Files: - Modify: tests/test_reward_wrappers.py

Step 1: Write the failing tests - Add a resolver test for strategy as an alias of preset. - Add resolver coverage for new shaping fields such as step_penalty, success_bonus, and failure_penalty. - Add wrapper behavior tests showing success-aware shaping reads info["is_success"].
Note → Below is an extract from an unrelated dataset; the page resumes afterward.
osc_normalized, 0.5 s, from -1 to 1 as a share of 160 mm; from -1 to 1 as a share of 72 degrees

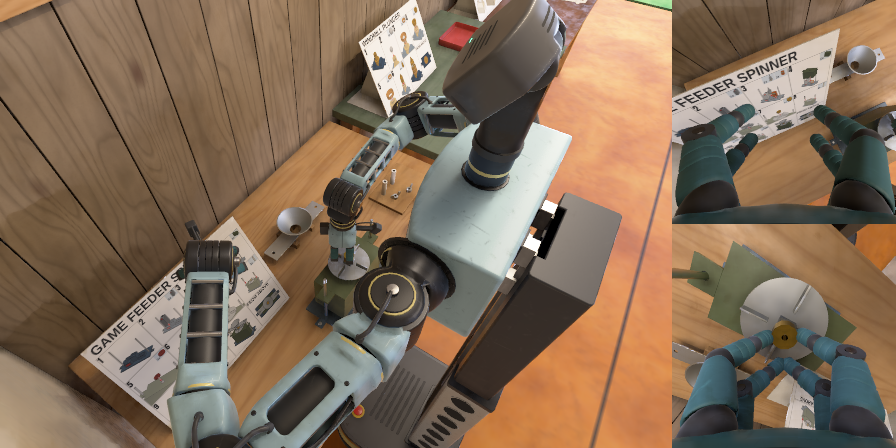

Step 2: Run test to verify it fails - Run: pytest -q tests/test_reward_wrappers.py - Expected: failures because the alias and step-aware shaping do not exist yet.

Task 2: Implement reward strategy parsing and wrappers

Files: - Modify: src/rl_training/envs/rewards.py - Modify: src/rl_training/envs/__init__.py

Step 1: Write minimal implementation - Extend RewardTransformConfig with step-aware shaping fields. - Add strategy alias handling while preserving preset. - Implement a step-aware wrapper that can apply step_penalty, terminal_bonus, success_bonus, and failure_penalty. - Keep transform ordering deterministic and backward compatible.

Step 2: Run focused tests - Run: pytest -q tests/test_reward_wrappers.py

Task 3: Verify factory integration

Files: - Modify: tests/test_reward_wrappers.py

Step 1: Add/update integration coverage - Exercise build_env(...) with reward strategy config so the env factory path stays covered.

Step 2: Run focused tests - Run: pytest -q tests/test_reward_wrappers.py

Task 4: Document YAML usage

Files: - Modify: README.md

Step 1: Add docs - Document strategy and preset. - Show a sparse-goal / success-bonus example and a per-step penalty example.

Task 5: Verification

Run: - Focused: pytest -q tests/test_reward_wrappers.py - Broader: pytest -q

Notes: - This plan intentionally omits commits because the session instructions forbid committing unless explicitly requested.